Культурно-социальный феномен девиации мыслился в гуманитарной традиции как вид отклонения от перцептивной, познавательной, этической, ценностно-мотивационной, поведенческой нормы, от общепринятого нормативного социально и юридически закрепленного стереотипа и правила. Цель настоящей работы – поставить вопрос о феномене девиации в анализе экзистенциальных оснований девиантной культуры, выяснить его генетико-культурологические основы в перспективе эсхатологии культуры. Исследование этой проблемы в отечественной культурологии осуществлялось под знаком «коррекционно-профилактической» идеологии. В настоящее время, когда современные культурологи отмечают возросшую роль культуры маргинальных слоев на общество в целом, когда феномен криминализации общества, усвоения девиантных схем и моделей в магистральном социуме стал как никогда актуален, возникла необходимость восполнить ощутимый пробел в изучении онтолого-экзистенциальных, культуротворческих основ девиантной культуры.
Причину возникновения «социальной криминальной субкультуры», ее генетические истоки А.Я. Флиер видит в «особенностях человеческой психики, ведущих к тем или иным формам протеста против абсолютной регламентированности социального бытия». Психолого-социологическая концепция генезиса девиантной культуры утвердилась в гуманитарной науке последнего времени. Сложность изучения феномена девиантной культуры обусловлена еще и тем, что в советском и постсоветском культуроведении поведение и деятельность членов общества, отклоняющихся от общепринятых принципов и правовых норм, оценивались как малокультурные, некультурные, а если степень отклонения становилась большой и люди оказывались в заключении, то их культура характеризовалась антикультура, отсутствие культуры. В этой связи, нам кажется, заслуживает внимания позиция Э.В. Соколова, который одним из первых в культуроведении советского периода выступил против отождествления культуры исключительно со сферой положительных легитимных ценностей.

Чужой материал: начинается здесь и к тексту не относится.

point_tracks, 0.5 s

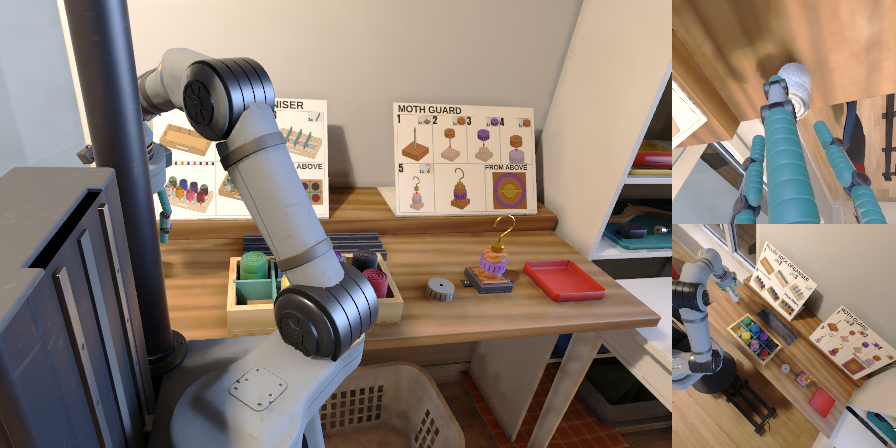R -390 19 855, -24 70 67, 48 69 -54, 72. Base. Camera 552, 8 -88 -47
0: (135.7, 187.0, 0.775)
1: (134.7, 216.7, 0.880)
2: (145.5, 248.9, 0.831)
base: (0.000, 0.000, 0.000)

Девиантная субкультура – это культура, носителями которой являются не только лица, прошедшие заключение, тюрьму, лагерь, находящиеся в местах заключения, но и индивиды, реализующие девиантные ценности и мотивы в легитимной сфере культуротворчества. Местом основного бытования форм девиантной субкультуры является среда заключения (в том числе тюрьма) и обширное «околотюремное» пространство, с которым эта среда связана значимыми коммуникативно-семантическими скрепами.
Основывая анализ девиации в культуре на базе герменевтического и компаративного метода, понятийного потенциала игрового концепта, мы можем сформулировать исходную гипотезу настоящей работы: концептуальная основа генезиса культурообразования девиантной сферы лежит в изначальной соревновательности культуры и составляющих ее культурно-жизненных пространств, в ее культуротворческом организме, непрерывно продуцирующем новые способы распределения смыслов и различий. В этой гипотезе выражено стремление преодолеть односторонность психолого-социологической концепции девиации, сводящей ее сущность к психосоциальным феноменам. В основе психолого-социологического дискурса девиации лежит императив гуманистического и насильственного (выраженного в общественно-государственных институтах) влияния на девиантную среду, разработка способов как профилактики девиантного поведения, так и коррекции, адаптации маргинальной страты в магистральном обществе при помощи вхождения в среду магистральной культуры, принятия ценностей права (собственности, прав и свобод человека), верховных ценностей. Однако надо отметить, что «нигилизм есть история» [1, С. 93], история культуры – отмена одних верховных ценностей другими, смена культурно-жизненных доминант.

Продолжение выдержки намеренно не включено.